Urdaneta’s defection, at that stage, was more an act of folly than of courage: a political self-immolation that didn’t inscribe itself into any kind of organized rebellion.

But it’s Chávez’s reaction to this defection that really paints a picture, in my mind, of the kind of character he was.

As Alberto Barrera Tyzska points out in Sin Uniforme, far from being shamed into some kind of action against the people Urdaneta had been investigating, Chávez began to try to dig up some dirt … on Urdaneta. He pressed Urdaneta’s successors at Disip to dig up something, anything, to smear his old co-conspirator with and take the sting out of his allegations.

In time, Chávez came to actively prefer that his closest associates be corrupt: having any collaborator close by he didn’t have some means of blackmailing struck him as an intolerable threat.

Jesús Urdaneta has spent most of the last decade and a half tending to his farm in Guárico State while, I suspect, mulling over his life choices. He’s been a non-player for so long, he’s been completely written out of chavista mythology.

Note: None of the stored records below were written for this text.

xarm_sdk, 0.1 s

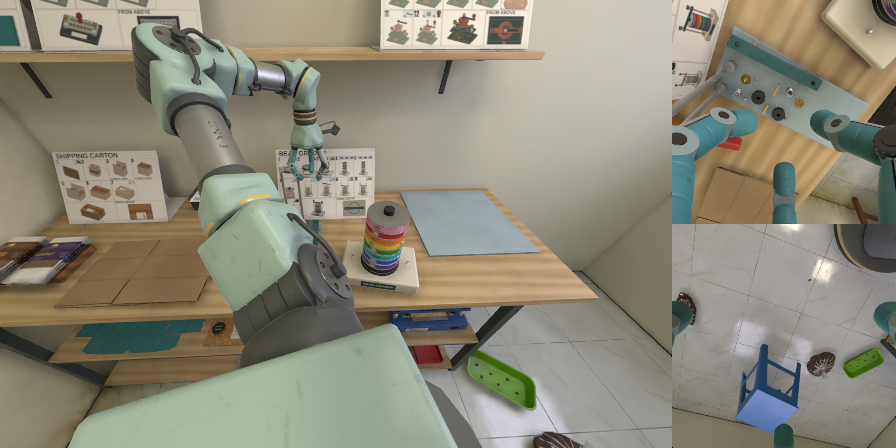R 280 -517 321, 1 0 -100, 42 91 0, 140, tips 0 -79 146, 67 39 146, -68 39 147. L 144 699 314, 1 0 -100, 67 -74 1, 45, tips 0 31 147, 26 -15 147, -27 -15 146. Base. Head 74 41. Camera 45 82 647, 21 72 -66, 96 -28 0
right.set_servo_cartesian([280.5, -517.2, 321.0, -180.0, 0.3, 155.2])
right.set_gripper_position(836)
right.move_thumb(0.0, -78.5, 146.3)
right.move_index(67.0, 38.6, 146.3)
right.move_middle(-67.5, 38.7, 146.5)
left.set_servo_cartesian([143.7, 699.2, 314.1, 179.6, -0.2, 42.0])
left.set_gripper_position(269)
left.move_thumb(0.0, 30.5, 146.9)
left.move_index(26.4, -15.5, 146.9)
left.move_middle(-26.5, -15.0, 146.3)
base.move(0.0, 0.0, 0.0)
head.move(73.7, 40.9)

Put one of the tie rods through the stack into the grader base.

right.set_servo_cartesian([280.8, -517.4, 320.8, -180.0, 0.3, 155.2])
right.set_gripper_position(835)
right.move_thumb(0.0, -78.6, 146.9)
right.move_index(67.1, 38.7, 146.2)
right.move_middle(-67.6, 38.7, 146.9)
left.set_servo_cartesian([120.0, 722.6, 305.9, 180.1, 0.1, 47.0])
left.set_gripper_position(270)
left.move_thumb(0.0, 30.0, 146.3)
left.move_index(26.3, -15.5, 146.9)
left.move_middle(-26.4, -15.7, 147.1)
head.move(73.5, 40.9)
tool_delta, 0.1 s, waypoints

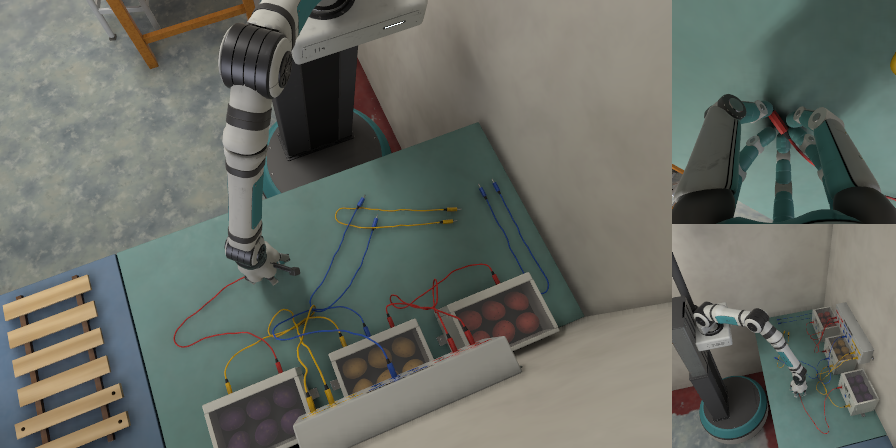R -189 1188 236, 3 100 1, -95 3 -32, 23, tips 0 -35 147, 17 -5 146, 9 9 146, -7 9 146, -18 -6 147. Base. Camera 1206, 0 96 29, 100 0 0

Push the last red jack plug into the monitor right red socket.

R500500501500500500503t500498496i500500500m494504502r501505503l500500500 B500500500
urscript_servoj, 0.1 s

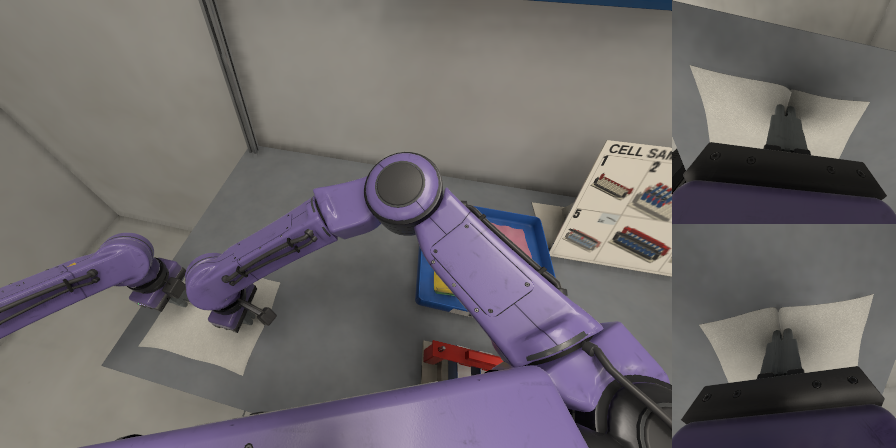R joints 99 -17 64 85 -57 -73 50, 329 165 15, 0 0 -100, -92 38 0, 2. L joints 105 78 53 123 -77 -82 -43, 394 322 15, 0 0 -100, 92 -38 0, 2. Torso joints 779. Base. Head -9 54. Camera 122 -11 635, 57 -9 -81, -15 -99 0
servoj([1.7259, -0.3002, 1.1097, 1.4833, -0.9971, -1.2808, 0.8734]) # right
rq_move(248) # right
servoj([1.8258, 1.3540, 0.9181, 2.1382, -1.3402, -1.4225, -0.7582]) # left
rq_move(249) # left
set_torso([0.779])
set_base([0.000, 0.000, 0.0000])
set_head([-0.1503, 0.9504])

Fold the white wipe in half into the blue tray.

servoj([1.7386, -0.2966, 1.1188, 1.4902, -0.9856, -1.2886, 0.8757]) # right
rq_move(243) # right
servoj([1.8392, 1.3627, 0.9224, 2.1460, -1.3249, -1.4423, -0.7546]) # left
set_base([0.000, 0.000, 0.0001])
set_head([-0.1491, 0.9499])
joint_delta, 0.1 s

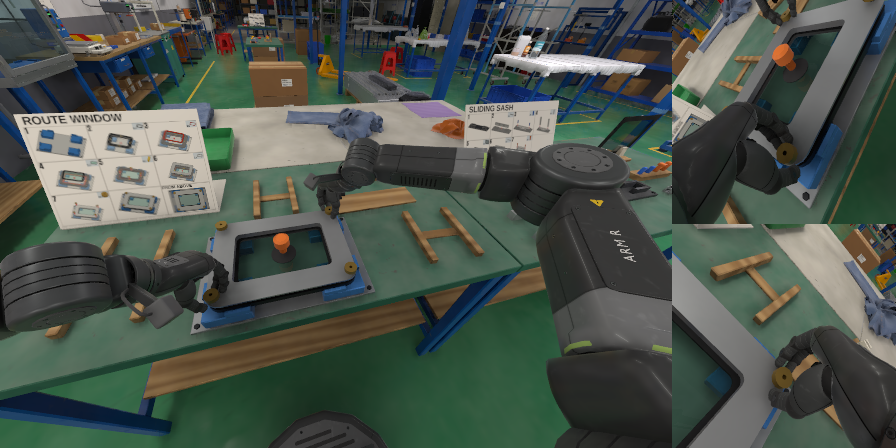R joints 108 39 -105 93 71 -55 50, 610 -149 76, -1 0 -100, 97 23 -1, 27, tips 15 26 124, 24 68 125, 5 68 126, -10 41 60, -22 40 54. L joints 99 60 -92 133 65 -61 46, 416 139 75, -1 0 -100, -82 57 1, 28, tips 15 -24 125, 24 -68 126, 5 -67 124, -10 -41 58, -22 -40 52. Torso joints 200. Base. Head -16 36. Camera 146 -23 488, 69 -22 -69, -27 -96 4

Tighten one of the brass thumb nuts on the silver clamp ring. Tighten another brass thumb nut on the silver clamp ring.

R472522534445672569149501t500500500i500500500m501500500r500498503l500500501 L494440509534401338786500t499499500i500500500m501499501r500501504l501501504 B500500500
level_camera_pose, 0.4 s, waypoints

But I’d like to think he was watching that livestream from Brasilia yesterday right alongside me. Because more than anyone else, it’s Jesús Urdaneta who saw it coming first. It’s Urdaneta who first grasped that turning a blind eye to corruption would, sooner or later, destroy the fledgeling leftist-nationalist project he had been fighting for his whole life.

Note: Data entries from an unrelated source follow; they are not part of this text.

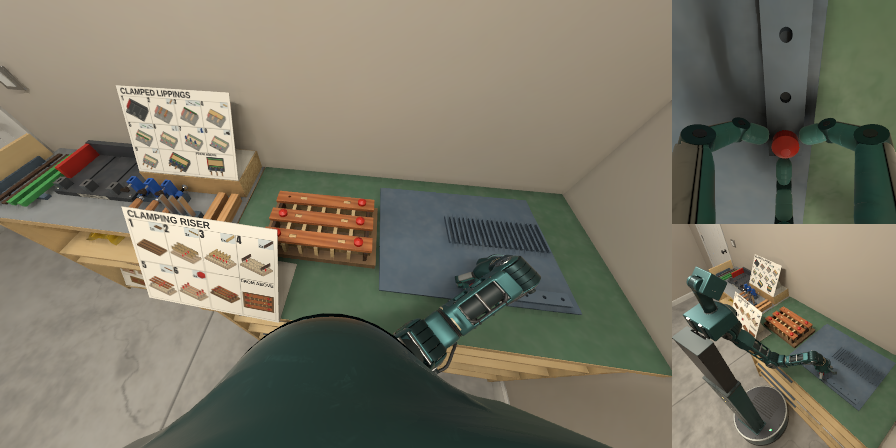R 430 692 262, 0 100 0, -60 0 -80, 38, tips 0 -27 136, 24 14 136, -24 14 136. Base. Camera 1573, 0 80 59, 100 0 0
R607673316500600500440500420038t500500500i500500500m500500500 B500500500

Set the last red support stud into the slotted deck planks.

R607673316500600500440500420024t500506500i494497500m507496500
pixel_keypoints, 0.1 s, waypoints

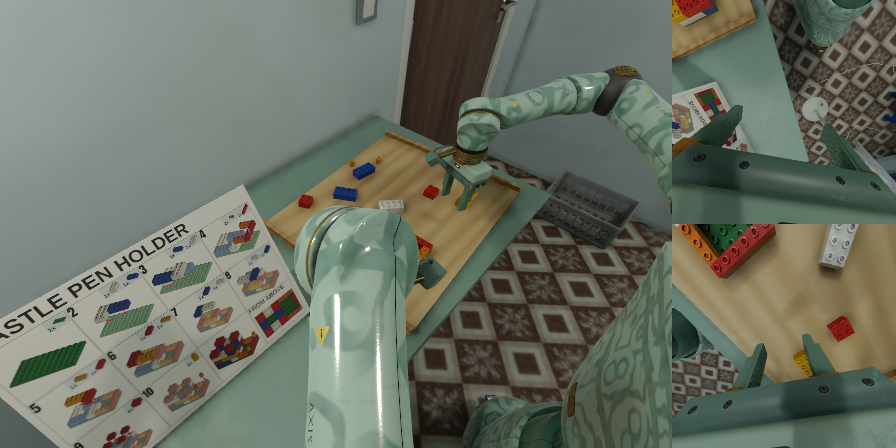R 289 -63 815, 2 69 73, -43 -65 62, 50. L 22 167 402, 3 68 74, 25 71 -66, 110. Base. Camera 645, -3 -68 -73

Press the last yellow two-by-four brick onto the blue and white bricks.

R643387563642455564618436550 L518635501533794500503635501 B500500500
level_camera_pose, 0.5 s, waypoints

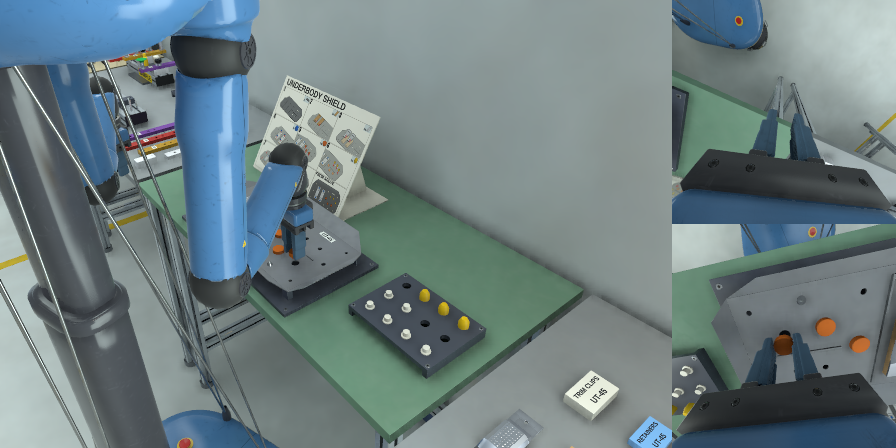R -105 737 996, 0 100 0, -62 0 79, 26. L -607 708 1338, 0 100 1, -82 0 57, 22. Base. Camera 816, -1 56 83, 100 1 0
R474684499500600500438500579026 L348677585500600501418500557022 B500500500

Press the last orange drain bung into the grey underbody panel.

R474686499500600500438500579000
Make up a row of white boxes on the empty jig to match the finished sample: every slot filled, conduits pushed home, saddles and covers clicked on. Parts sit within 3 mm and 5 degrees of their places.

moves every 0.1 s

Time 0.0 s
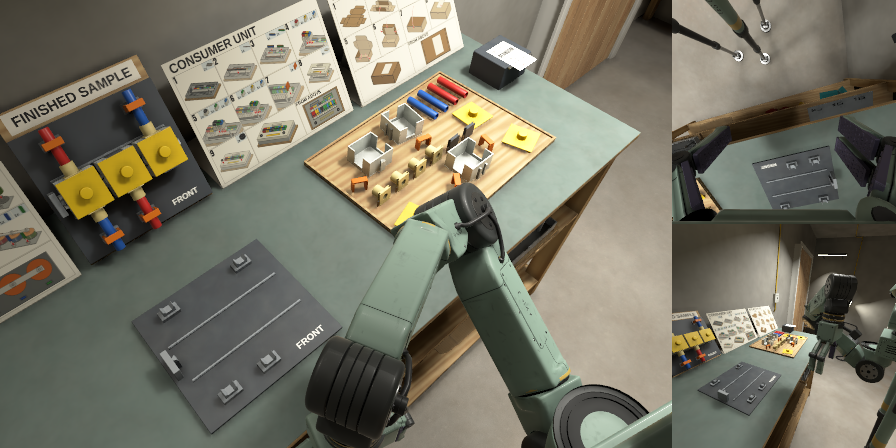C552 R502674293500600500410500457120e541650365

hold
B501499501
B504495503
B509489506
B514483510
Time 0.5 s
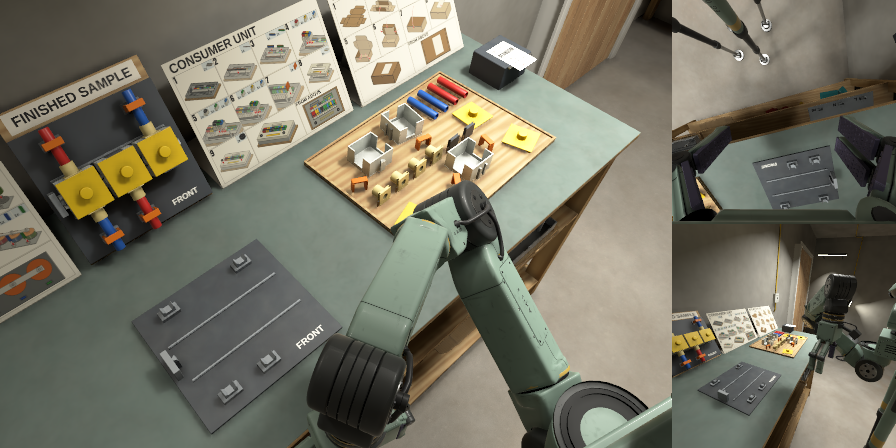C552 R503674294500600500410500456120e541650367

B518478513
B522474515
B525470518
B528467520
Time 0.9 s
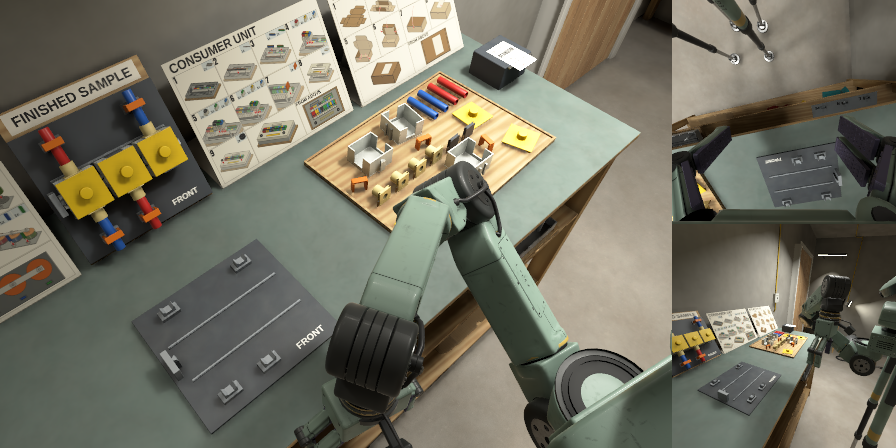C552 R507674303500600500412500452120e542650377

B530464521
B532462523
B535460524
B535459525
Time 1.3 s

Much has been said about the differences between Lula and Chávez, but maybe more ought to be said about one key similarity: the two seemed to have shared a basic taste for corruption, if not as a means of enriching themselves personally, then certainly as a way of exercising political power.

For all their rhetoric against it, they both made the same strategic choice to leverage corruption as a political tool rather than fight it. From the Mensalão to Lava Jato, Brazil’s PT thrived in a climate that didn’t merely condone corruption but positively fanned it, dazzled by the power to be garnered from brokering it.

In a parallel universe where Latin America’s left is a genuinely progressive force, the story of the last 15 years is the story of the Urdanetas of this world: people who grasped that to stand up for the weak is to stand up for public integrity.

In this universe, though, the story of the Pink Tide is signed by the Chávezes and the Cristinas, the Dilmas and the Lulas. It’s signed by criminals who betrayed the trust of the people they vowed to serve, turning a blind eye to embezzlement on a huge scale in return for the transient promise of power.

It didn’t have to be this way. With enormous resources at their disposal in terms of charisma, popularity, and export revenues, the Pink Tide governments had everything they needed to pursue a genuine transformation of society. The kind of transformation they ran on. The one they promised. The one, incongruously, they still profess to stand for.

It’s obscene for Dilma’s defenders to cast doubt on the process she’s facing saying her accusers are as guilty as she is. The PT has been at the head of the Brazilian state for 13 years. The climate of impunity that Dilma’s accusers took advantage of, that they enriched themselves with, is the climate Lula created for his own political benefit.

It is the executive’s responsibility to prevent such a climate of taking hold. For the PT’s supporters to point to the sleaze they profited from to exculpate themselves is an exercise in cynicism on a scale…well, on a scale that’s entirely in keeping with the kind of moral bankruptcy that was already evident in the Pink Tide governments years before Lula was even elected.

And if you don’t believe me, there’s a farmer in Guarico State who can set you straight.